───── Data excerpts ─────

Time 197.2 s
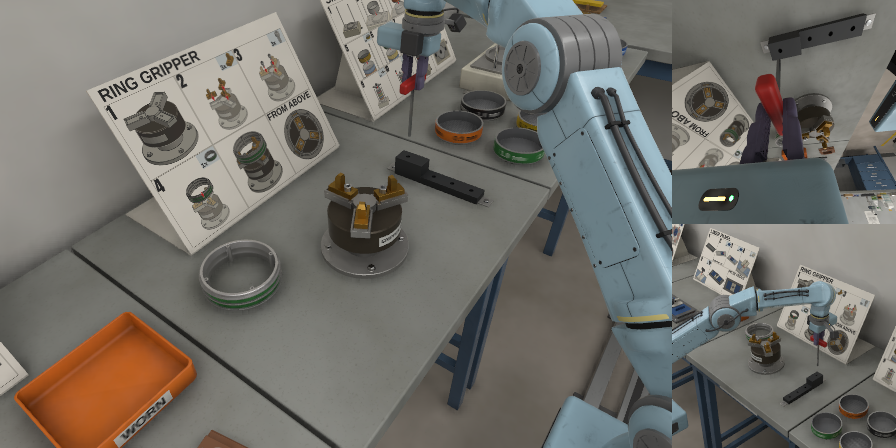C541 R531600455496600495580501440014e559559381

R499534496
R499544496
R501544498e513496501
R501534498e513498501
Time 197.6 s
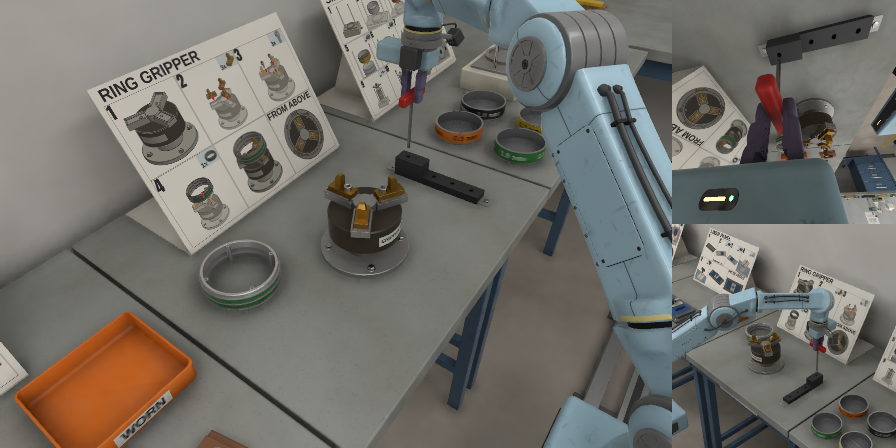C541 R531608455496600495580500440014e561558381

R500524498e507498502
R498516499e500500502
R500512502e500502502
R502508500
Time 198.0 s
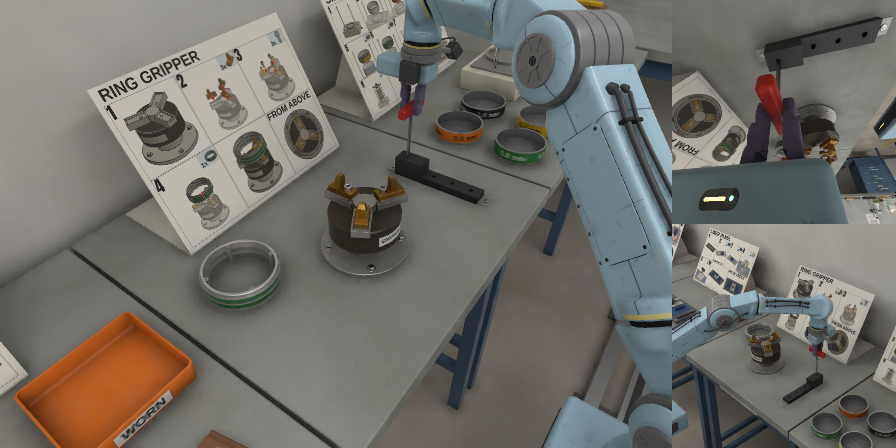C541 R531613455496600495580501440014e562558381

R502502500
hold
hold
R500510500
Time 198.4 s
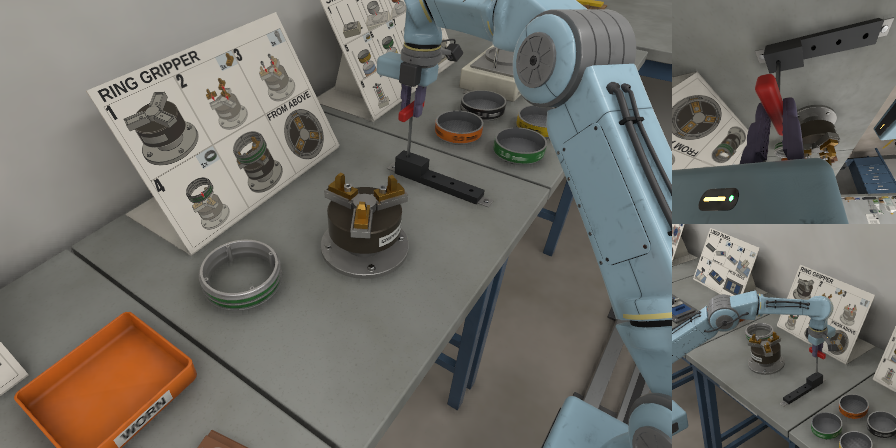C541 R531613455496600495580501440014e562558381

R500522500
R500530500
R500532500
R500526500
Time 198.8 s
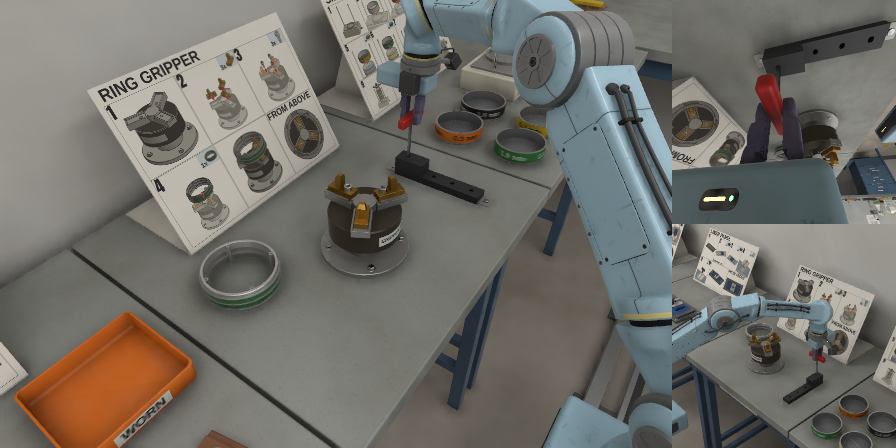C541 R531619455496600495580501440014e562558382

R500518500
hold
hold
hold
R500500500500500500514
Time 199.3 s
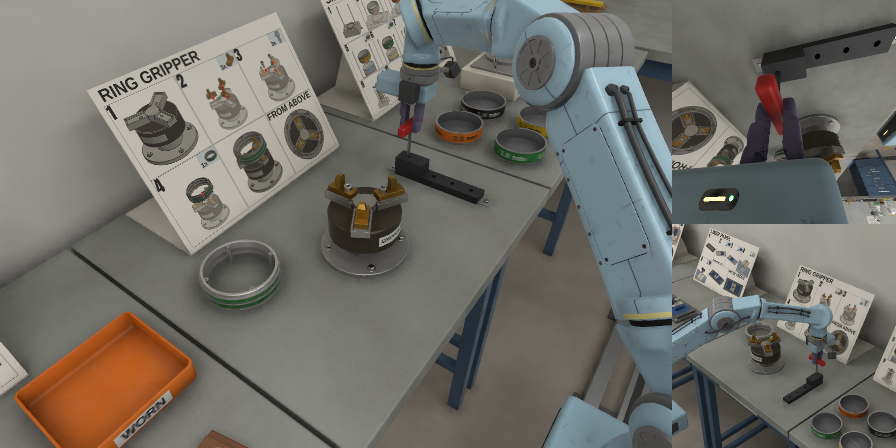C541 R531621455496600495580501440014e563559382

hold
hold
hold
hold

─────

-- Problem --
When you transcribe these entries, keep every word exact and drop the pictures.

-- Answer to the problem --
Time 197.2 s
C541 R531600455496600495580501440014e559559381

R499534496
R499544496
R501544498e513496501
R501534498e513498501
Time 197.6 s
C541 R531608455496600495580500440014e561558381

R500524498e507498502
R498516499e500500502
R500512502e500502502
R502508500
Time 198.0 s
C541 R531613455496600495580501440014e562558381

R502502500
hold
hold
R500510500
Time 198.4 s
C541 R531613455496600495580501440014e562558381

R500522500
R500530500
R500532500
R500526500
Time 198.8 s
C541 R531619455496600495580501440014e562558382

R500518500
hold
hold
hold
R500500500500500500514
Time 199.3 s
C541 R531621455496600495580501440014e563559382

hold
hold
hold
hold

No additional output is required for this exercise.